Osteopathic Treatment of Scoliosis

Scoliosis is a disorder that affects approximately 3 percent of teenagers, but typically the cause is unclear. The degree of spinal curvature is, for the most part, mild (10-15 degree curve), but in some situations, the curve may begin to increase as the child develops.

Visual symptoms of adolescent idiopathic scoliosis include: skewed shoulders, one shoulder blade “sticking out” (more pronounced) than the other; an irregular waist or hip that is higher than the other; and/or a pronounced rib cage, typically on the convex side of the curve.

When the curve is small, symptoms are often few if any. If the curve deteriorates, however, the child will face difficulties which may require care. Complications associated with scoliosis arise mainly in people with larger curves and involve heart and/or lung complications due to shortening of the spine and weakening of the rib cage as the curve progresses, making it difficult for the heart to pump or for the lungs to expand. Individuals with scoliosis can also experience chronic back pain and other musculoskeletal problems due to changes in the spinal conditions.

In order to assess the degree of spinal curvature more precisely, scoliosis is diagnosed after a routine medical history and physical examination, as well as standing x-rays of the lower and middle back. Treatment may not be required in mild cases; but, if the condition deteriorates or in more serious cases, normal medical care may involve wearing a back brace, or perhaps even surgery.

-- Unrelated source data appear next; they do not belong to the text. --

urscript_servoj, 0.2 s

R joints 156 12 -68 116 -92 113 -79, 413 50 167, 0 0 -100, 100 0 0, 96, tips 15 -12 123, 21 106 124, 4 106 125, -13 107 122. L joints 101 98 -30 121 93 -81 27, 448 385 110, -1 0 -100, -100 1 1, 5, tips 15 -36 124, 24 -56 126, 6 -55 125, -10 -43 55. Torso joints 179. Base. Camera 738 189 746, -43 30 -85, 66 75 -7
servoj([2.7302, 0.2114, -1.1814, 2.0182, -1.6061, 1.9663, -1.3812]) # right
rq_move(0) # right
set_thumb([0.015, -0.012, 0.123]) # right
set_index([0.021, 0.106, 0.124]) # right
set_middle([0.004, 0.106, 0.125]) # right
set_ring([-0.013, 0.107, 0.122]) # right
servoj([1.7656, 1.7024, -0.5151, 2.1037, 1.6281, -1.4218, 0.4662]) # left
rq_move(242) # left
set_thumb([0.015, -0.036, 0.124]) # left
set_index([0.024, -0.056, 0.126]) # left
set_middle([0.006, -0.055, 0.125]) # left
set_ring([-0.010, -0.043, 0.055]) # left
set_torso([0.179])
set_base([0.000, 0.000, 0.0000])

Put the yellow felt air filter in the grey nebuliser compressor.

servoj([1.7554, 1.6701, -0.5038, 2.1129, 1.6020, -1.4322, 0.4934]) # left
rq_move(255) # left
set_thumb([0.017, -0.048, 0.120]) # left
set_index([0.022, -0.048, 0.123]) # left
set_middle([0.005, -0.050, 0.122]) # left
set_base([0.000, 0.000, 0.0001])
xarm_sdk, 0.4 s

Is Osteopathy offering an approach to scoliosis care? Researchers studied the case history of 60 patients diagnosed with scoliosis in an Osteopathic environment in a report published in January 2017. Patients were offered a mix of Osteopathic spinal manipulation and exercise methods including cantilever, postural weighting, fulcrum block, and ball exercises for rotating torso therapy. The findings revealed positive outcomes in 38 percent of patients in 90 percent of cases, with 52 percent of patients experiencing curve correction and curve stabilisation. This adds to existing research and case reports regarding the effectiveness of both behavioural activities and manual therapies for scoliosis treatment.